An Azure ExpressRoute circuit or a site-to-site VPN facilitates access to Application Gateway.
An NSG is configured on the AppGW subnet to allow incoming private requests from on-premises customer networks where traffic originates from. This configuration ensures that other sources of private traffic can't directly reach the private IP address of Application Gateway.
Application Gateway has a listener that's configured on port 80 and port 443. Traffic is routed to the back end based on the hostname that's specified within the listener.
Only private network traffic reaches the compute that's configured as a back-end pool in Application Gateway.
Components
DNS: For a public internet workflow, you must configure a public Azure DNS zone with the proper CNAME of the Azure Front Door endpoint FQDN. On the private (enterprise) side, configure the local DNS provider (Windows Server Active Directory DNS or a partner solution) to point each application FQDN to the private IP address of Application Gateway.
Azure DNS Private Resolver: You can use DNS Private Resolver for the resolution of on-premises customers. Enterprise customers can use this split-brain DNS solution to gain access to applications without traversing the public internet.
Azure Front Door: Azure Front Door is a global load balancer and WAF that provides fast and secure web application delivery to customers around the world. In this architecture, Azure Front Door routes external customers to the Application Gateway instance and provides caching and optimization options to enhance customer experience.
Application Gateway: Application Gateway is a regional load balancer and WAF that provides high availability, scalability, and security for web applications. In this architecture, Application Gateway routes external and internal customer requests to the back-end compute and protects the web application from common web attacks.
Both Azure Front Door and Application Gateway provide WAF capabilities, but the private workflow in this solution doesn't use Azure Front Door. Therefore, both architectures use the WAF functionality of Application Gateway.
ExpressRoute: You can use ExpressRoute to extend your on-premises networks to the Microsoft Cloud via a private connection, with the help of a connectivity provider. In this architecture, you can use ExpressRoute to facilitate private connectivity to Application Gateway for on-premises customers.
Alternatives
As an alternative solution, you can remove Azure Front Door and instead point the public Azure DNS record to the public IP address of Application Gateway. Based on this architecture's requirements, you must do caching and optimization at the entry point into Azure. Therefore, the alternative solution isn't an option for this scenario. For more information, see Cost optimization.
Download a Visio file of this architecture.
Other possible alternatives for the public ingress traffic in this architecture include:
Azure Traffic Manager: Traffic Manager is a DNS-based traffic routing service that distributes traffic across various regions and endpoints. You can use Traffic Manager instead of Azure Front Door to route external customers to the closest Application Gateway instance. However, Azure Front Door provides features, such as WAF capabilities, caching, and session affinity. Traffic Manager doesn't provide these features.
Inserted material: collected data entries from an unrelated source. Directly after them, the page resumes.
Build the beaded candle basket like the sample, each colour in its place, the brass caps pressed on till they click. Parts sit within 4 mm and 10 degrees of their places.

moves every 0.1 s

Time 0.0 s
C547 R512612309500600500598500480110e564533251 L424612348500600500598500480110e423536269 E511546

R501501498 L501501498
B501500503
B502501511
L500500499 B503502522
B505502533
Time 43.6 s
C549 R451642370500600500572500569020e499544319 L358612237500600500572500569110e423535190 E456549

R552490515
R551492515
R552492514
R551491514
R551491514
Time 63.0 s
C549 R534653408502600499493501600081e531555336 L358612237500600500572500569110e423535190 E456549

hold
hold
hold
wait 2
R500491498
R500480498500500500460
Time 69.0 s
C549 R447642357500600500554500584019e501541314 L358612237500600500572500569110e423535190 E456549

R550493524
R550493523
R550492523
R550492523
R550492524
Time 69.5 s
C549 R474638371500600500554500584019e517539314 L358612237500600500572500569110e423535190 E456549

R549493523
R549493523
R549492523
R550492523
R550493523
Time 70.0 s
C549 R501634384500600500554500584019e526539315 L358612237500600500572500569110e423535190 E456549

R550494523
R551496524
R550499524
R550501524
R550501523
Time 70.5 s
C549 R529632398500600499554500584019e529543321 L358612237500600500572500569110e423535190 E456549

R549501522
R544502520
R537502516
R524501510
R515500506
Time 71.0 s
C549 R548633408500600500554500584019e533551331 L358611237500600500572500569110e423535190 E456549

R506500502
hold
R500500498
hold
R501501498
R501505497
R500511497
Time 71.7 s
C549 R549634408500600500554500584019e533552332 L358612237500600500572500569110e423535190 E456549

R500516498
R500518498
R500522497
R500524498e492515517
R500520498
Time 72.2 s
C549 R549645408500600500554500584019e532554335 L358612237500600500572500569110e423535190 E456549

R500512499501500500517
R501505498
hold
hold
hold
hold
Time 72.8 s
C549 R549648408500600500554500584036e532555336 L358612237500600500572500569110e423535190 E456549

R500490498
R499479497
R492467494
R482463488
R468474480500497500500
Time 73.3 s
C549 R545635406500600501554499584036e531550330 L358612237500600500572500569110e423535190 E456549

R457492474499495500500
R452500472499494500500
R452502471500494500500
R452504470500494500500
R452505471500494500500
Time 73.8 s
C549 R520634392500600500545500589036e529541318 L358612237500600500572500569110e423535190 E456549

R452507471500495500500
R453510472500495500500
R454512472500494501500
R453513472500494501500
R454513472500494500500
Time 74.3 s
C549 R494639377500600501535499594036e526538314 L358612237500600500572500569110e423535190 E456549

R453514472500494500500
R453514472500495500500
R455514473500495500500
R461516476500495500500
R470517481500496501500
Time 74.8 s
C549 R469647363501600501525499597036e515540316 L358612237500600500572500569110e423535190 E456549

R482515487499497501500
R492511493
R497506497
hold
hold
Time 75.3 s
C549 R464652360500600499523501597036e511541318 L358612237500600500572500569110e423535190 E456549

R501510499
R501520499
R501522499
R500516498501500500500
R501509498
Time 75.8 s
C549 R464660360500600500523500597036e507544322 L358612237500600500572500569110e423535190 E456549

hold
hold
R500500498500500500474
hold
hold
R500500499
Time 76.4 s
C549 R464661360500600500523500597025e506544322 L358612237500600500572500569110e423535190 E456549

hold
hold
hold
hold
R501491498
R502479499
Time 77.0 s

Azure Load Balancer: Azure Load Balancer is a network load balancer that provides high availability and scalability for Transmission Control Protocol (TCP) and User Datagram Protocol (UDP) traffic. You can use Load Balancer instead of Application Gateway to route external and internal customer requests to back-end web servers. However, Application Gateway provides features, such as WAF capabilities, Secure Sockets Layer (SSL) termination, and cookie-based session affinity. Load Balancer doesn't provide these features.
Scenario details
This scenario solves the problem of hosting a web application that serves both external and internal customers. This architecture ensures that traffic follows an appropriate path based on a customer's origin. This architecture:
Provides fast and reliable access over the internet to a web application for non-enterprise customers around the world.
Provides enterprise customers the ability to access an application without traversing the public internet.
Protects a web application from common web attacks and malicious traffic.
Potential use cases
Use this architecture for scenarios that require:
Split-brain DNS: This solution uses Azure Front Door for external customers and Application Gateway for internal customers, with different DNS records for each service. This approach helps optimize network performance, security, and availability for various customers.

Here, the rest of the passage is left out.